Dès 1906, Paul Laurent, précurseur dans le sud de la Champagne, se lance dans la production de choux à choucroute aux abords de sa ferme, à Blignicourt, sur des terres riches en alluvion. Son fils André va faire prendre à ce métier, en 1945, une dimension d’entreprise avec la construction d’une choucrouterie. Et c’est le petit-fils Michel, actuel président du Conseil de surveillance, qui, en 1960, intègre une conserverie. Il sélectionne rigoureusement les semences, cultive et transforme sa propre récolte et crée une gamme de choucroutes légume prêtes à consommer, dans une usine à la pointe de la technologie, avec un produit phare « la Choucroute au Champagne », fort prisée des consommateurs. Devenus leader sur le marché français de la choucroute, ils se spécialisent également dans une palette de légumes cuisinés.
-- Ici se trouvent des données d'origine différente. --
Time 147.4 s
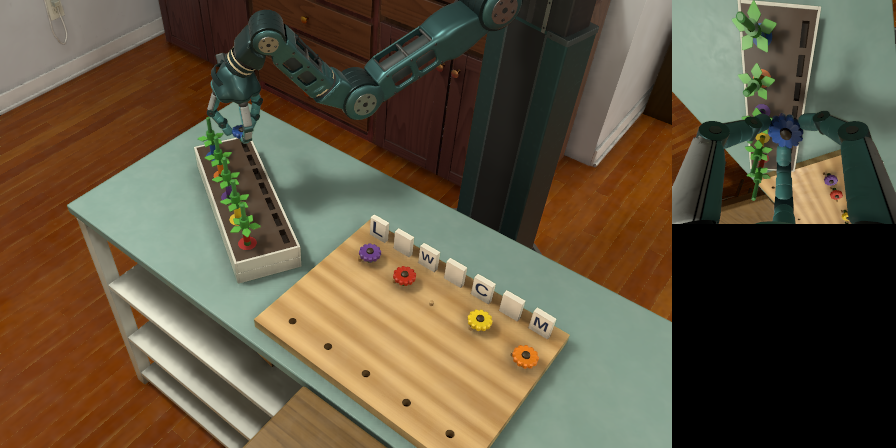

Les gourmets se régalent aussi avec une choucroute de la mer (en principe, 3 poissons : saumon, cabillaud, haddock fumé, avec une sauce au beurre citronné).

 

Début septembre se déroule chaque année une très populaire et sympathique fête de la choucroute à Brienne-le-Château. Durant ces deux journées, les commerçants locaux et de nombreux exposants investissent toute la ville, et bien sûr, dans tous les restaurants briennois et sous la halle, chacun pourra déguster la célèbre choucroute au champagne.

 

 Une anecdote pour rappeler que depuis longtemps les gastronomes apprécient le rôle intéressant du vin de Champagne dans la choucroute : Bismarck n’a-t-il pas, le 8 décembre 1870, annoté de sa main un menu comportant du faisan en choucroute « faisan avec de la choucroute, laquelle est cuite dans le champagne ».